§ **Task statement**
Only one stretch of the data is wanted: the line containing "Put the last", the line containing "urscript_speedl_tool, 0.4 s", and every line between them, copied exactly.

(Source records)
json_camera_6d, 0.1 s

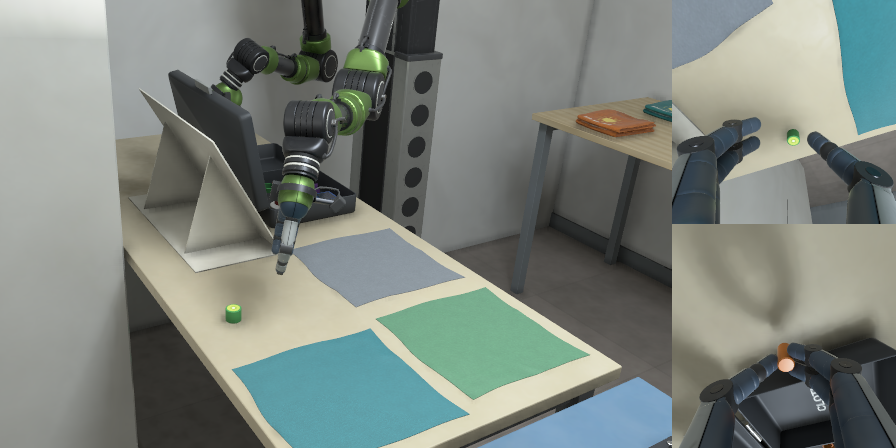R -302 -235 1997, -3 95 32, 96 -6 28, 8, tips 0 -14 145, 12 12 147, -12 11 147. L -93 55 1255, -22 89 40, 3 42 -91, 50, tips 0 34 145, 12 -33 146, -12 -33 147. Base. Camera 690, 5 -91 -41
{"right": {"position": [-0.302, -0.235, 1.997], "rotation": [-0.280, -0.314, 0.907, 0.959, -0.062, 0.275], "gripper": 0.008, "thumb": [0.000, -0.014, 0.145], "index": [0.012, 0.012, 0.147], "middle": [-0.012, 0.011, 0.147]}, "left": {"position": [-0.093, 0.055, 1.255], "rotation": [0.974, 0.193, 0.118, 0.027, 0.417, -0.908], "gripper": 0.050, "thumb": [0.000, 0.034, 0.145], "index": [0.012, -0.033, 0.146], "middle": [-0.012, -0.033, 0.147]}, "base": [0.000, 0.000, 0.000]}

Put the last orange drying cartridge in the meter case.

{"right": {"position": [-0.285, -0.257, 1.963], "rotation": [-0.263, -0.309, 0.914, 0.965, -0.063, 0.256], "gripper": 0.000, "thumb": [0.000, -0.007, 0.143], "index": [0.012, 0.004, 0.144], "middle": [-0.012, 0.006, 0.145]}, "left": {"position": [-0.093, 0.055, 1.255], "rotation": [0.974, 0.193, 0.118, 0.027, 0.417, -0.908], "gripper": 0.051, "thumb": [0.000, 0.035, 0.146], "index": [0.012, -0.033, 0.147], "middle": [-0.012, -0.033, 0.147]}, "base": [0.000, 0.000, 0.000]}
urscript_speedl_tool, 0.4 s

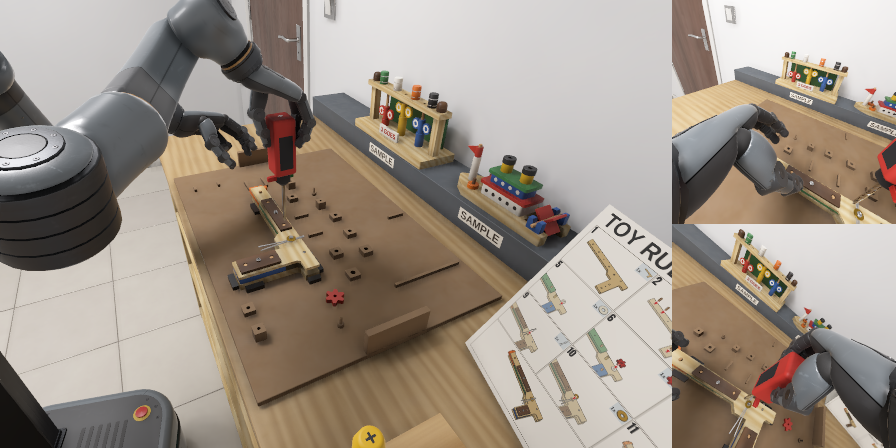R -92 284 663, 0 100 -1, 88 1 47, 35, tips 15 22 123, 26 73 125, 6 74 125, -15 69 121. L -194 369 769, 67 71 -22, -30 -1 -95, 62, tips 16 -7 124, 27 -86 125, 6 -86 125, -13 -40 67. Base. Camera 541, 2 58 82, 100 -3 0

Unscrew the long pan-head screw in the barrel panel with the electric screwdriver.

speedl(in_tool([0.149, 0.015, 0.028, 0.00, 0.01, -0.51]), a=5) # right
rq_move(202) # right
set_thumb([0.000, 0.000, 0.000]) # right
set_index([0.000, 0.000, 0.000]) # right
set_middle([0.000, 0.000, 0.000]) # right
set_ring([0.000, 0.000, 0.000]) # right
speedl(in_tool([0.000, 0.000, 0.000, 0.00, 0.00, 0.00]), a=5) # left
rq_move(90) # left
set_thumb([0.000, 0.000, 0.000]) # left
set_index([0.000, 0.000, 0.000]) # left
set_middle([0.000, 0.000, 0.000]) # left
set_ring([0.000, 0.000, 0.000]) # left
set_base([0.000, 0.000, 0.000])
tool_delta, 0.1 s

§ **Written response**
Put the last orange drying cartridge in the meter case.

{"right": {"position": [-0.285, -0.257, 1.963], "rotation": [-0.263, -0.309, 0.914, 0.965, -0.063, 0.256], "gripper": 0.000, "thumb": [0.000, -0.007, 0.143], "index": [0.012, 0.004, 0.144], "middle": [-0.012, 0.006, 0.145]}, "left": {"position": [-0.093, 0.055, 1.255], "rotation": [0.974, 0.193, 0.118, 0.027, 0.417, -0.908], "gripper": 0.051, "thumb": [0.000, 0.035, 0.146], "index": [0.012, -0.033, 0.147], "middle": [-0.012, -0.033, 0.147]}, "base": [0.000, 0.000, 0.000]}
urscript_speedl_tool, 0.4 s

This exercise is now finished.